Ese estado en el que de 2019 a la fecha el odio a las mujeres nos ha arrojado a la cara la existencia de los peores monstruos feminicidas, cada hora hubo 25 denuncias por violencia intrafamiliar: 300% más que el año anterior.

En 2018 el país se estremeció con la aparición de Juan Carlos Hernández, el Monstruo de Ecatepec, quien mataba mujeres desde los 18 años. Hernández colocaba anuncios en lugares visibles: “Solicito empleada doméstica”. Su mujer, Patricia Martínez, vio cómo al menos desde 2012 el feminicida empleaba ese recurso “para jalar y violar a las muchachas que le gustaban”. No solo eso: después de la violación las “fileteaba”, las cocinaba y se las comía. “Sabían muy buenas”, declaró su mujer, que había sido violada a los seis años y accedía a ayudar a su marido a atraer nuevas mujeres, “solo porque no le pegaba y era bueno con sus hijos”.

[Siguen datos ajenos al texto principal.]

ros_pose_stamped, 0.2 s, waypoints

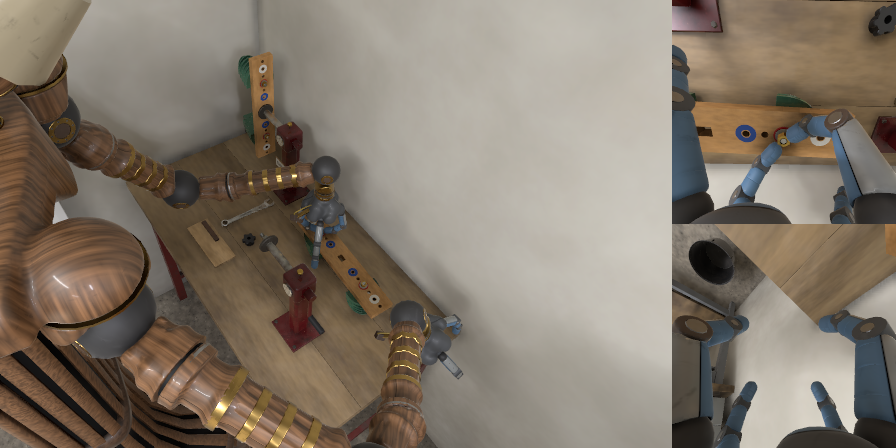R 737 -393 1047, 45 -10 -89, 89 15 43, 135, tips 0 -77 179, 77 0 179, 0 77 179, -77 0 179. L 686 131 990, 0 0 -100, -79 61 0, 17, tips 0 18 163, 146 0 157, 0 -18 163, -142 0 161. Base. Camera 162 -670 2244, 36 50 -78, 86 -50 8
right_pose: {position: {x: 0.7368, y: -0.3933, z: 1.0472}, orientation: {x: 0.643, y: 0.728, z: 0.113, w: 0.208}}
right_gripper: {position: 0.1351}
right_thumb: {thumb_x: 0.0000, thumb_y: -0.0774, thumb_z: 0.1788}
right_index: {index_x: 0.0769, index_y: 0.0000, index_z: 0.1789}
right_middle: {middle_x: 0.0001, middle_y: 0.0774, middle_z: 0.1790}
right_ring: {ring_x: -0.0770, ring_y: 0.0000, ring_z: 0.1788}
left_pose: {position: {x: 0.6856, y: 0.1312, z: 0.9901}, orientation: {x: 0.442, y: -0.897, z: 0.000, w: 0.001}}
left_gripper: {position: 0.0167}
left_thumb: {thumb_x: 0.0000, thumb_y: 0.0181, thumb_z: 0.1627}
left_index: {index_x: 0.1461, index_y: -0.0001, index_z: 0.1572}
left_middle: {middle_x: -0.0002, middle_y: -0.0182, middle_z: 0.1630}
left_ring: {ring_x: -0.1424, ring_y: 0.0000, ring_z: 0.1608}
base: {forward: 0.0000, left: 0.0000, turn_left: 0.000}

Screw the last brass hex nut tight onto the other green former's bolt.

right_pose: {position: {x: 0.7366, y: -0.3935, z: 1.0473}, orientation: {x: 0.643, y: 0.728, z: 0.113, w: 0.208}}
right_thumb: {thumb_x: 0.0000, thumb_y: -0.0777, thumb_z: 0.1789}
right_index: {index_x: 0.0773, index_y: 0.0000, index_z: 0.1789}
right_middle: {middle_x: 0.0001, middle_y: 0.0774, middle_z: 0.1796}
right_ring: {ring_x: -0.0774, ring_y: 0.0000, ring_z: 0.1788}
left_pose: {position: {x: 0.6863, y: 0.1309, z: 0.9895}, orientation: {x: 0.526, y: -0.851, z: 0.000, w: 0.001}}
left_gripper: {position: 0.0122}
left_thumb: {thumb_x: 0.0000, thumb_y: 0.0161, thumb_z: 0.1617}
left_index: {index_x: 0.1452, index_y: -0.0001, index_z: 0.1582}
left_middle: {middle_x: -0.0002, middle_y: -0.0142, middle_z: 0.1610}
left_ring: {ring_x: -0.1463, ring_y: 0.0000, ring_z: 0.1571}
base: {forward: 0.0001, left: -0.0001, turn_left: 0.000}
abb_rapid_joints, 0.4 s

El día de su captura, Hernández declaró que había asesinado al menos a 20 mujeres.

Al año siguiente fue detenido Óscar García Guzmán, el feminicida de Villa Santín, estudiante de sicología en la Unitec y experto en artes marciales. En su domicilio de Toluca, García Guzmán conservaba, bajo la casa de sus perros, los restos de al menos tres mujeres que había asesinado luego de salir con ellas.

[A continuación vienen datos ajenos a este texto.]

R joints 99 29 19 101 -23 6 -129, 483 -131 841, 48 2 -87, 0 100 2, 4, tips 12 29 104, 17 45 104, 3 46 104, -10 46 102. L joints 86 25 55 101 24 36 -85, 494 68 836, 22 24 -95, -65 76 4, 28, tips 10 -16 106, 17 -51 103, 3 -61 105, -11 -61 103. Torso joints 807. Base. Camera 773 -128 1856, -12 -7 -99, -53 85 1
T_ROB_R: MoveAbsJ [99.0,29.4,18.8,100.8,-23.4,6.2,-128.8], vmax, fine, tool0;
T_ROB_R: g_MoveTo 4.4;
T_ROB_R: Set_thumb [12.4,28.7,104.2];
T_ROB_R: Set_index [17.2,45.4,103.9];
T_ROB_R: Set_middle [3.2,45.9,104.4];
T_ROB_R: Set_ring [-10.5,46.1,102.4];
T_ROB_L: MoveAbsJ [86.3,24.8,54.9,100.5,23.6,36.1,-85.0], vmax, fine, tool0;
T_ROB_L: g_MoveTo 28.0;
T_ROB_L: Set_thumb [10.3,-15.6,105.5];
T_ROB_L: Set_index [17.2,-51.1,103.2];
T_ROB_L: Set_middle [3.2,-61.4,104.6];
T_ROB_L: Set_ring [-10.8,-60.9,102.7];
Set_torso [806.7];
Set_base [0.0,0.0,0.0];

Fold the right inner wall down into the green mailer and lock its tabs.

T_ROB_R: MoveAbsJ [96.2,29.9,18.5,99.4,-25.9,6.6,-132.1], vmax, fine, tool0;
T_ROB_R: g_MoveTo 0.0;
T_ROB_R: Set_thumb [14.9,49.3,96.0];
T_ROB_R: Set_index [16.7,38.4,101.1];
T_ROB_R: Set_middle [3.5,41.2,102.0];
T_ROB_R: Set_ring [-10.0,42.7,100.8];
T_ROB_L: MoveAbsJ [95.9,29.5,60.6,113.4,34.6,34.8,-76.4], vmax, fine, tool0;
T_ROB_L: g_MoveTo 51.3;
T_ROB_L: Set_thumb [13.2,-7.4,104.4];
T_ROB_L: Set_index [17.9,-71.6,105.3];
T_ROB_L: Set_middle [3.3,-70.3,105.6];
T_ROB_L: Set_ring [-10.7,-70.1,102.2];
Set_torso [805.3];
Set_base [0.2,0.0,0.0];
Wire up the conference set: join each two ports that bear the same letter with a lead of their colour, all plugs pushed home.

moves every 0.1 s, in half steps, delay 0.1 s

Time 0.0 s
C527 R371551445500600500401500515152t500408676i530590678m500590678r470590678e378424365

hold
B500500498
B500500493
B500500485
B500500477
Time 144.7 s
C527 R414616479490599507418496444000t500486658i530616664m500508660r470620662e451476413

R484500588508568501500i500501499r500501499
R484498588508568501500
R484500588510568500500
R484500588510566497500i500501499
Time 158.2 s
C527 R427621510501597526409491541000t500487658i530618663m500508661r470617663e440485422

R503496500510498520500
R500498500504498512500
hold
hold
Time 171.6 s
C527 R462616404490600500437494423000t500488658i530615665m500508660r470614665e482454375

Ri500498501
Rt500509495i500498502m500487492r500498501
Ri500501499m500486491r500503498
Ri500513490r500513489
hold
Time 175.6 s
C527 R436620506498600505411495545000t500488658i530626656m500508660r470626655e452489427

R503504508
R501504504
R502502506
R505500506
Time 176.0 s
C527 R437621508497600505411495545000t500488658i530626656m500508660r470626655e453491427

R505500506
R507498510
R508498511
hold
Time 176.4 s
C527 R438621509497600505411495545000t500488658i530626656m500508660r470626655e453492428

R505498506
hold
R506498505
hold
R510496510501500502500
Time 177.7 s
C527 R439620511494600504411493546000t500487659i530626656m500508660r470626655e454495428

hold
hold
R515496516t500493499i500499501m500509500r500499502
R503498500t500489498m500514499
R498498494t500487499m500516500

“Enredarlas es fácil”, declaró. A lo largo de su proceso confesó la muerte de una mujer más, aunque las libretas halladas en su domicilio sugieren que pudo haber otras víctimas aún no detectadas.

Solo estos tres casos pueden resolver la desaparición de más de medio centenar de mujeres en el Estado de México.

Los cadáveres y los restos de mujeres víctimas del odio no dejan de aparecer; las denuncias por violencia no dejan de llegar y los teléfonos suenan al menos 25 veces cada día –aunque en realidad decenas o cientos de miles de casos permanecen en la sombra.

Es la causa de la rabia en la Plaza de los Mártires. Truenan los petardos mientras la gente compra tortas o marcha rumbo a sus misteriosos “afanes desconocidos”.